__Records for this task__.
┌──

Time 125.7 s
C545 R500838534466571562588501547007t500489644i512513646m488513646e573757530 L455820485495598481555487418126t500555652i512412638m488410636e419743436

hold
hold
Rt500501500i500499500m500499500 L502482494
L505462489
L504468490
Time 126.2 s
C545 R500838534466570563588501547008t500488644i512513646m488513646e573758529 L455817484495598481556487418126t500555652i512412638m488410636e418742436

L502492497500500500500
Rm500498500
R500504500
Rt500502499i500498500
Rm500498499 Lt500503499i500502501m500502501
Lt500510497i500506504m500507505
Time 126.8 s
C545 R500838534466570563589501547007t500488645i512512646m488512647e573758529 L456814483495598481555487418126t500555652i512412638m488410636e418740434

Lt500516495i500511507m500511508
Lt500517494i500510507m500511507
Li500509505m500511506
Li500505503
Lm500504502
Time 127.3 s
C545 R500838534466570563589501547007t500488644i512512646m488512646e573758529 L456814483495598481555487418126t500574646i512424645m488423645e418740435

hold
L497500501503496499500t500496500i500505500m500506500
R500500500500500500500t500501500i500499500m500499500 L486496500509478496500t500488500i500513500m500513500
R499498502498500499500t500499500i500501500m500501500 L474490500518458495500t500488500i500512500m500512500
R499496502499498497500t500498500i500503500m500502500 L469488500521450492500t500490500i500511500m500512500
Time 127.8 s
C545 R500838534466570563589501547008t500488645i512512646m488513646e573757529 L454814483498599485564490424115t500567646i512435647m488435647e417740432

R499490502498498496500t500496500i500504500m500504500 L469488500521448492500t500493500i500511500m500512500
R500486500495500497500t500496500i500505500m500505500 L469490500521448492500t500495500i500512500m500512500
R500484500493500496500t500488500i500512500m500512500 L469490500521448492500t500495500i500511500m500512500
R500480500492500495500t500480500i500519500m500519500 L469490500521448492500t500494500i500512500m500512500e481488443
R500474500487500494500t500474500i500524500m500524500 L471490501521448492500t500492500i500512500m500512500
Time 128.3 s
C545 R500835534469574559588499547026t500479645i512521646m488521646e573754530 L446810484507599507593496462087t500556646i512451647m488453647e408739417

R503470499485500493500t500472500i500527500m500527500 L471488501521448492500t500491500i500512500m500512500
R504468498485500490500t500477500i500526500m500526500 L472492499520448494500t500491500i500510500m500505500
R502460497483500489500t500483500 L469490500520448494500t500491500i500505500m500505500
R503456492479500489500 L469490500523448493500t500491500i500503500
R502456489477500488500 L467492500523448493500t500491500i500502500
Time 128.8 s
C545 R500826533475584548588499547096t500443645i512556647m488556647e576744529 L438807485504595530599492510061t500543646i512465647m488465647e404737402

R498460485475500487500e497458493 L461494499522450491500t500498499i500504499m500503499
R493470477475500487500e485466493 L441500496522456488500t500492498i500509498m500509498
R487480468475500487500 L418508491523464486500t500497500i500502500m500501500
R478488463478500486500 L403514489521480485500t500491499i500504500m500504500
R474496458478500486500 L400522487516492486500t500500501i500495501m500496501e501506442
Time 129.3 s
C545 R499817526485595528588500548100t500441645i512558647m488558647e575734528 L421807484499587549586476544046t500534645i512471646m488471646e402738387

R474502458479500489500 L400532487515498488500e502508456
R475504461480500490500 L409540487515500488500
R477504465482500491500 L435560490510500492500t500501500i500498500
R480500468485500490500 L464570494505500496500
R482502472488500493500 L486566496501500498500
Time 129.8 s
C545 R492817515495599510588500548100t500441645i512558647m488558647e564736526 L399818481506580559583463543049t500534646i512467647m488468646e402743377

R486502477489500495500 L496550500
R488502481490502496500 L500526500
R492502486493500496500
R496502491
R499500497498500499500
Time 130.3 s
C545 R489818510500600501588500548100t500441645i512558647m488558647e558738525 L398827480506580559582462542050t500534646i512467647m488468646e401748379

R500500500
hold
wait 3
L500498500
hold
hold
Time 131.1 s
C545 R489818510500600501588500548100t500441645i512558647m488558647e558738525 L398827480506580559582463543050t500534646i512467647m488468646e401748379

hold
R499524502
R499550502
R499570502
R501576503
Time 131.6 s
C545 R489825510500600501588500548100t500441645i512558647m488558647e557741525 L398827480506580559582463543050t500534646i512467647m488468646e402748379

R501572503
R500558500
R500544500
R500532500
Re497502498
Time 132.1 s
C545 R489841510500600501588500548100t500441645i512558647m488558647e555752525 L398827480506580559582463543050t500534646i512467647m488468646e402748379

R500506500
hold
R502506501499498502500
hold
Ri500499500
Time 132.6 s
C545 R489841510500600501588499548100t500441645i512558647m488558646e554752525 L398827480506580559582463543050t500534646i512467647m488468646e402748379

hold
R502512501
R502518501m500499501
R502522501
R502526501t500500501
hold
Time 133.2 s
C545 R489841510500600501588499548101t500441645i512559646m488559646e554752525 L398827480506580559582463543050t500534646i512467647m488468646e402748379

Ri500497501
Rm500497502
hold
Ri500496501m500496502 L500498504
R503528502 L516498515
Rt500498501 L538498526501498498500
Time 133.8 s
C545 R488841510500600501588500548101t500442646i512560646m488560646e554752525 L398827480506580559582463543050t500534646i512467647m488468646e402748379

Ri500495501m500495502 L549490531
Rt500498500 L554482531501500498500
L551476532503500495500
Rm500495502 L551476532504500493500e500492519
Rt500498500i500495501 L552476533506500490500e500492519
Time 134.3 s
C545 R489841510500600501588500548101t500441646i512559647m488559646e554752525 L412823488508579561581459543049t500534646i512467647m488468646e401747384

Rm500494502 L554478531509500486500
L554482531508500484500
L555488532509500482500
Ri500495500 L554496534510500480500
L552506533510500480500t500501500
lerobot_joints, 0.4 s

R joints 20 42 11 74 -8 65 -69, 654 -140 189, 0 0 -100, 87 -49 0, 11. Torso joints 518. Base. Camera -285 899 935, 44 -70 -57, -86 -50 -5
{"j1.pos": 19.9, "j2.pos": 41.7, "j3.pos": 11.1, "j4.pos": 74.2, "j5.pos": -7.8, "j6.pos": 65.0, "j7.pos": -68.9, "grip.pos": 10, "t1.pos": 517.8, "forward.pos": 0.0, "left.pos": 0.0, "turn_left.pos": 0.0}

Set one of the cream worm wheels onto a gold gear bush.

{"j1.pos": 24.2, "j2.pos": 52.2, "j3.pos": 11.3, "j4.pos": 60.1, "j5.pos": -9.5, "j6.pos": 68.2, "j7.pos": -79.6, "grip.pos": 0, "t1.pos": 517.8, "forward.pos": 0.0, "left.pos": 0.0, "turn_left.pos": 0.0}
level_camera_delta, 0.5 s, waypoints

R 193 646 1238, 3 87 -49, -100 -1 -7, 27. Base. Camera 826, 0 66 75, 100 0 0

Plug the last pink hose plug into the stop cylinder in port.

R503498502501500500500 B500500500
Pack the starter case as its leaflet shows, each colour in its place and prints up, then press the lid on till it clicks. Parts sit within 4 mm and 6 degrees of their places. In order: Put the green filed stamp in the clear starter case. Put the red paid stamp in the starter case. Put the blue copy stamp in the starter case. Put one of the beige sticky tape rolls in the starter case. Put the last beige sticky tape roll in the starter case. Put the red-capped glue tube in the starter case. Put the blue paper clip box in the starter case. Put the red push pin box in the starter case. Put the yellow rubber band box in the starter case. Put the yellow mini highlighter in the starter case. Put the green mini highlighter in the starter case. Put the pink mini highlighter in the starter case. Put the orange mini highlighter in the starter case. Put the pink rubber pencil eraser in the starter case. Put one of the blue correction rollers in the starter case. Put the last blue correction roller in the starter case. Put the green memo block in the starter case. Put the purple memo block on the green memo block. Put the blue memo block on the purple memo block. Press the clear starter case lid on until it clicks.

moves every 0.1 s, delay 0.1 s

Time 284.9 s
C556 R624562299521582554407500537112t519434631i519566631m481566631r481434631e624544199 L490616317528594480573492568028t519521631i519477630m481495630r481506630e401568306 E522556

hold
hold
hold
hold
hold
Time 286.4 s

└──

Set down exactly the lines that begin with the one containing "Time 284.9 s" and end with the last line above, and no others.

Time 284.9 s
C556 R624562299521582554407500537112t519434631i519566631m481566631r481434631e624544199 L490616317528594480573492568028t519521631i519477630m481495630r481506630e401568306 E522556

hold
hold
hold
hold
hold
Time 286.4 s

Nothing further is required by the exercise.